Alors que la majorité et ses alliés de circonstances ont adopté trois amendements dans le cadre de l'étude du projet de loi sur le pouvoir d'achat, l'opposition de gauche et les syndicats demandent une hausse des salaires plutôt qu'un prolongement des primes.

L'Assemblée nationale a voté le prolongement de la "prime Macron" ce mardi, au terme de débats houleux sur le projet de loi "pouvoir d'achat". Les députés ont également adopté la baisse des cotisations sociales des travailleurs indépendants, "afin de permettre une progression du pouvoir d'achat annuel de 550 euros pour ceux ayant un revenu équivalent au niveau du Smic". Une mesure qui devrait concerner les artisans, les commerçants, l’ensemble des professions libérales ainsi que les chefs d’exploitation ou d’entreprise agricole, soit 2,25 millions de personnes.

Enfin, les députés ont voté pour favoriser l'intéressement dans les petites entreprises de moins de 50 salariés. Une décision rejetée par la Nupes, dont les élus ont réclamé une hausse des salaires plutôt que des primes.

"Les Français doivent vivre de leur salaire. On a un texte de loi qui s'appelle 'pouvoir d'achat' dont le premier chapitre est "valorisation du travail et partage de la valeur" mais où la réponse n'est pas le salaire", a déploré ce mercredi sur RMC et BFMTV François Ruffin, le député LFI de la Somme.

"C'est avec le salaire qu'on remplit le frigo à la fin du mois"

Même son de cloche du côté des syndicats. "Augmentons les salaires! Tous les syndicats demandent la même chose", avait plaidé un peu plus tôt sur RMC Frédéric Souillot, secrétaire général de Force ouvrière. "Les primes, ce sont des rustines.
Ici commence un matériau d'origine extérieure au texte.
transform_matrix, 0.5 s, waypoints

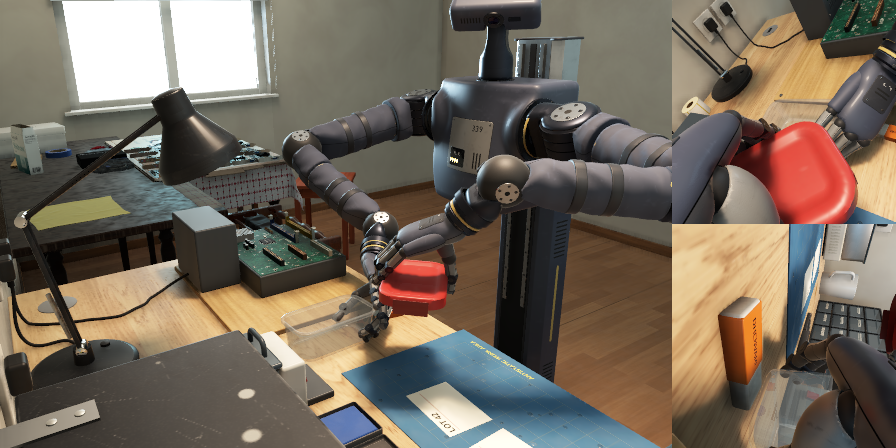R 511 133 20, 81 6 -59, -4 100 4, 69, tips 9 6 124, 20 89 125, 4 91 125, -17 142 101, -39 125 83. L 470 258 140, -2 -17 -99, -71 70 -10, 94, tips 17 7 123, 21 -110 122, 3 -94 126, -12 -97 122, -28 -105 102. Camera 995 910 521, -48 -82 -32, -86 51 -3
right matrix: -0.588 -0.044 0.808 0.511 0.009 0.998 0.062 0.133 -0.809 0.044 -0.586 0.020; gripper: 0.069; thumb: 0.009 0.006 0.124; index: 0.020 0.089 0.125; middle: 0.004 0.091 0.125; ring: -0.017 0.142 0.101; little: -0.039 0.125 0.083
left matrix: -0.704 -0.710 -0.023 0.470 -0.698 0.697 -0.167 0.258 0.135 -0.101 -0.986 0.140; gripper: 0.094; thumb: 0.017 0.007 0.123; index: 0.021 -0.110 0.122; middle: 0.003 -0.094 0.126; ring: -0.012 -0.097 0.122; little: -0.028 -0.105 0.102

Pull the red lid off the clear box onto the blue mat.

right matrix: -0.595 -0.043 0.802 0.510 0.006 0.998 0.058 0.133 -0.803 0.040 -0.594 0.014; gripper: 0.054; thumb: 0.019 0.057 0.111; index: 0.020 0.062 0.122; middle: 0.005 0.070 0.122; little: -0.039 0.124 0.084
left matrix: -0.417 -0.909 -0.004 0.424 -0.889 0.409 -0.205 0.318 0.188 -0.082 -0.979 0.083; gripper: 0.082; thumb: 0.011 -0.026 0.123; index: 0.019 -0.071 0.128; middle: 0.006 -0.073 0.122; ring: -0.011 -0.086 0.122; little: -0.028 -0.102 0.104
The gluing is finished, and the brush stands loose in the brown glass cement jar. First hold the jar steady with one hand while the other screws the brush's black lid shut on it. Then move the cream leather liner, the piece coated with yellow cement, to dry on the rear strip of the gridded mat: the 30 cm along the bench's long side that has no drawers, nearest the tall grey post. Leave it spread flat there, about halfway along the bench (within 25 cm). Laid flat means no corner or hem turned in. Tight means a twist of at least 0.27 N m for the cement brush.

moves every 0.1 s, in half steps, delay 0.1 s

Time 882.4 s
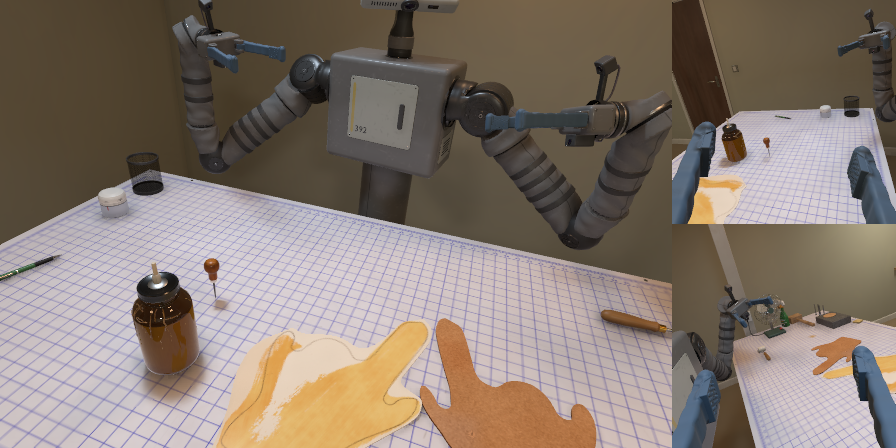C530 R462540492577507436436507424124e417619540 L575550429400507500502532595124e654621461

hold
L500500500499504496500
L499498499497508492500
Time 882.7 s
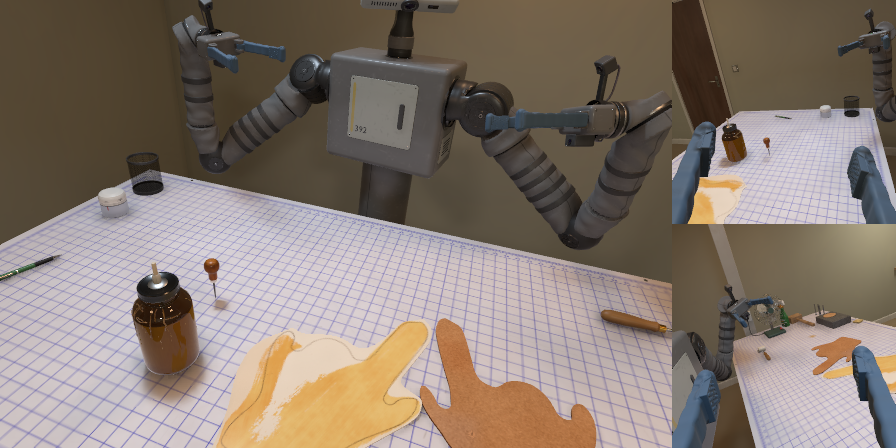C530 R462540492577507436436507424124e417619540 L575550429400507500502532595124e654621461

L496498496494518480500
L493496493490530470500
C'est avec le salaire qu'on remplit le frigo à la fin du mois", a-t-il ajouté, étant favorable comme les députés de la Nupes à une hausse du Smic.
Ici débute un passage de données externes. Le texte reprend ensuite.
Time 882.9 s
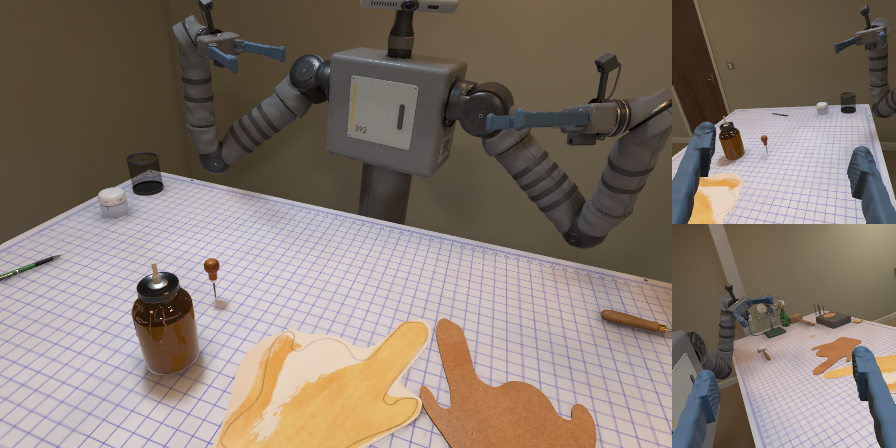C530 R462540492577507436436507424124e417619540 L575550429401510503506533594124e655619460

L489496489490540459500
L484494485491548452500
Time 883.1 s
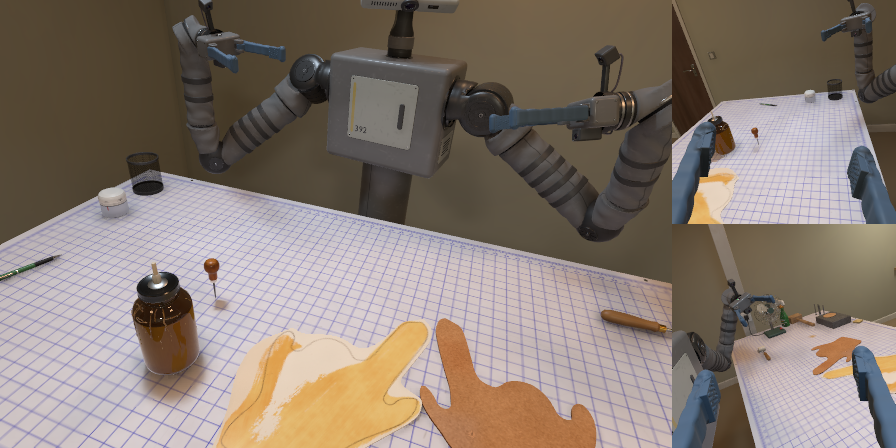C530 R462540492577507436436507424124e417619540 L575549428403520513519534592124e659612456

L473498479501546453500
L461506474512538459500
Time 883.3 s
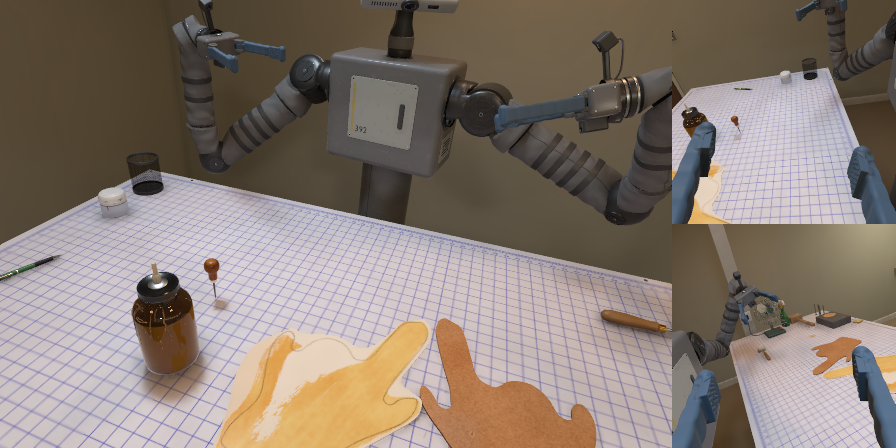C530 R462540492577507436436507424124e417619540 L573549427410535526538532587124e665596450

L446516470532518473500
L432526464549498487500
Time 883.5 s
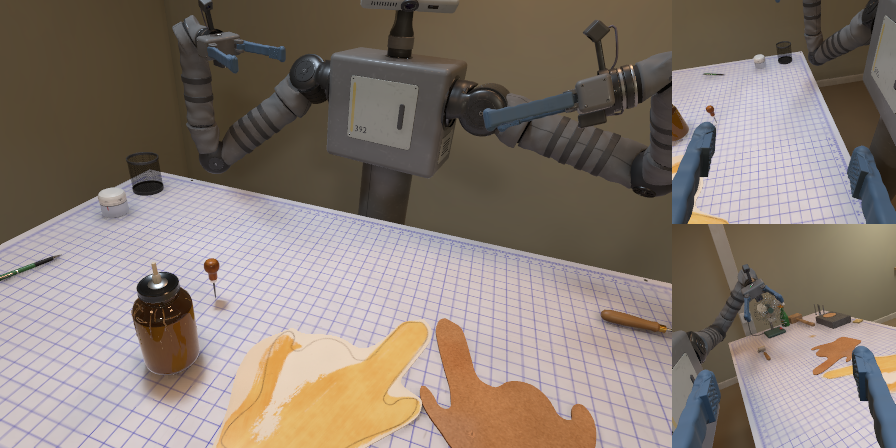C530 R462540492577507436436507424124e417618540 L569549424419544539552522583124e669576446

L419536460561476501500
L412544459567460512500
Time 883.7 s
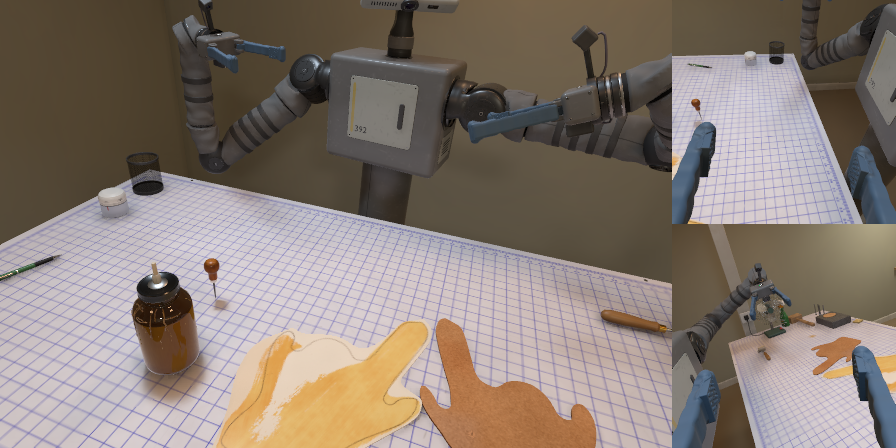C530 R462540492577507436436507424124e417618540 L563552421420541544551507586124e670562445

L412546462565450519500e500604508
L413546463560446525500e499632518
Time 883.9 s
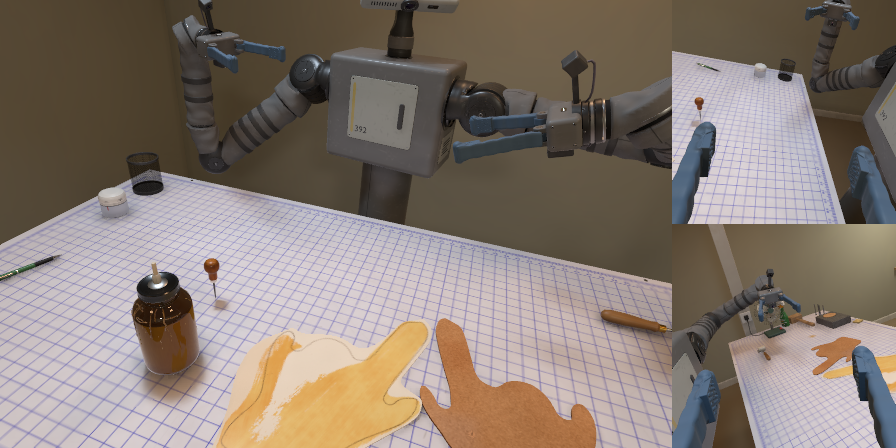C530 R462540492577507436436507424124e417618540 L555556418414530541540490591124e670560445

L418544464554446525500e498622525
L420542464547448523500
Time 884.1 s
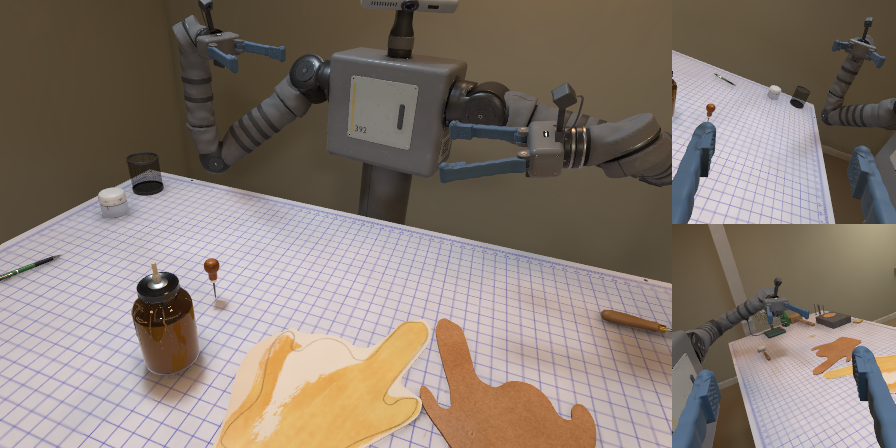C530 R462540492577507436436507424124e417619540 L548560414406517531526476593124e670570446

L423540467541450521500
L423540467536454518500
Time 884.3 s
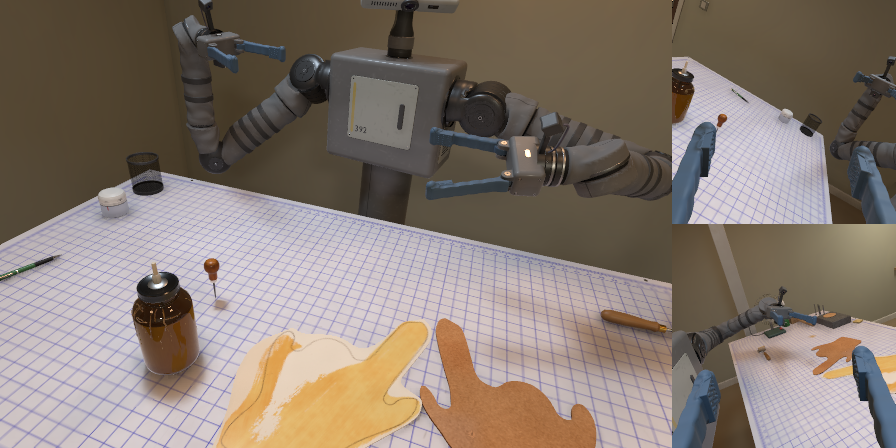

"Commençons par augmenter le SMIC. Il faudrait le monter à 80% du salaire médian. Cela ferait 1.600 euros actuellement", assure-t-il.
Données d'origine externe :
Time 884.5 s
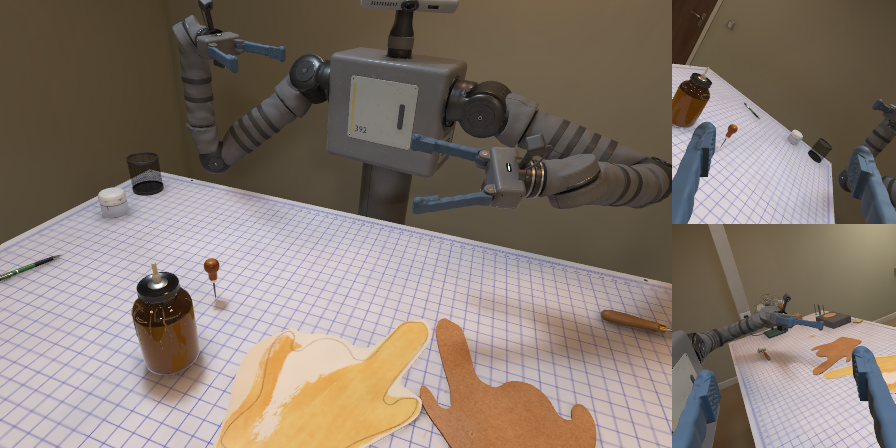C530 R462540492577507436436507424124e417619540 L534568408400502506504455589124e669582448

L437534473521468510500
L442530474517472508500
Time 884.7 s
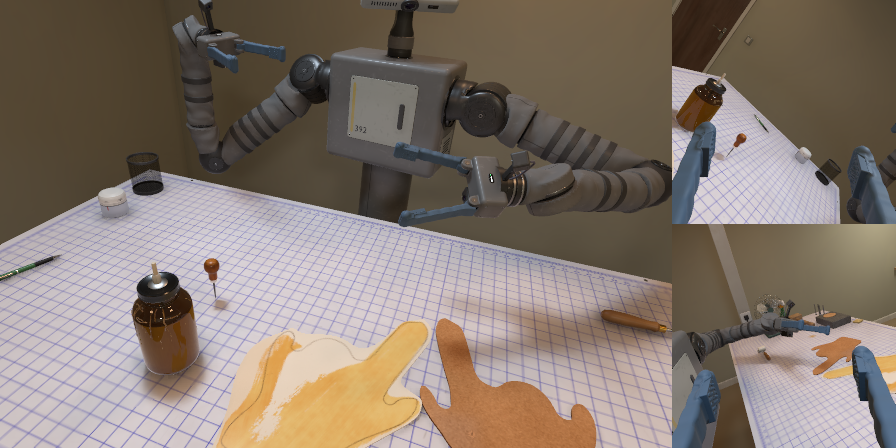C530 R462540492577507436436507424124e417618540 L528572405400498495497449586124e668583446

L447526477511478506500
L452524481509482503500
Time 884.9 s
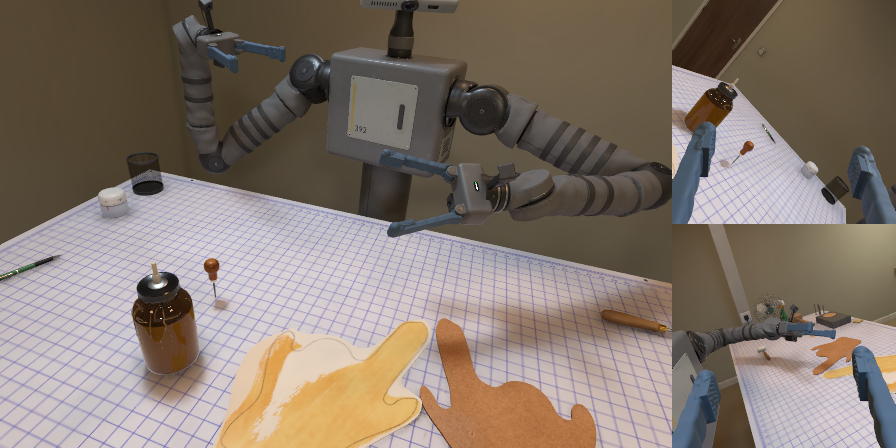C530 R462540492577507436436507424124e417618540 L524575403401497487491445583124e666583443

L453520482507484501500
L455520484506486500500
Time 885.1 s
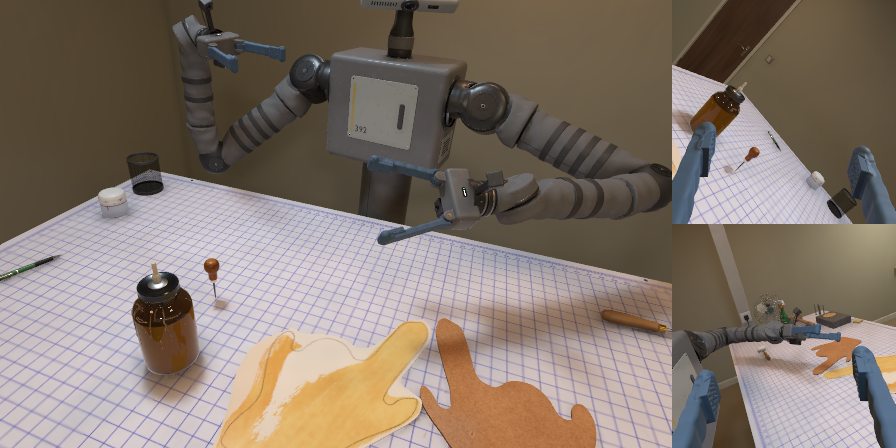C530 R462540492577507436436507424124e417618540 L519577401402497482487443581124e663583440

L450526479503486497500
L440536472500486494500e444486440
François Ruffin estime de son côté que les primes ont plus profité aux grandes entreprises qu'aux PME. "La prime ne répond pas à l'érosion du pouvoir d'achat", assure l'élu, qui plaide de son côté pour un "relèvement des salaires à 1500 euros". "Ensuite, je veux une indexation des salaires sur l'inflation. Il faut rétablir de la justice fiscale. On est revenu au temps des seigneurs. Il faut abolir le temps des privilèges", conclut le député.

Les débats vont se poursuivre à l'Assemblée nationale alors qu'il reste 389 amendements à examiner dans le cadre du projet de loi pouvoir d'achat. De quoi promettre de nouvelles joutes verbales dans l'hémicycle.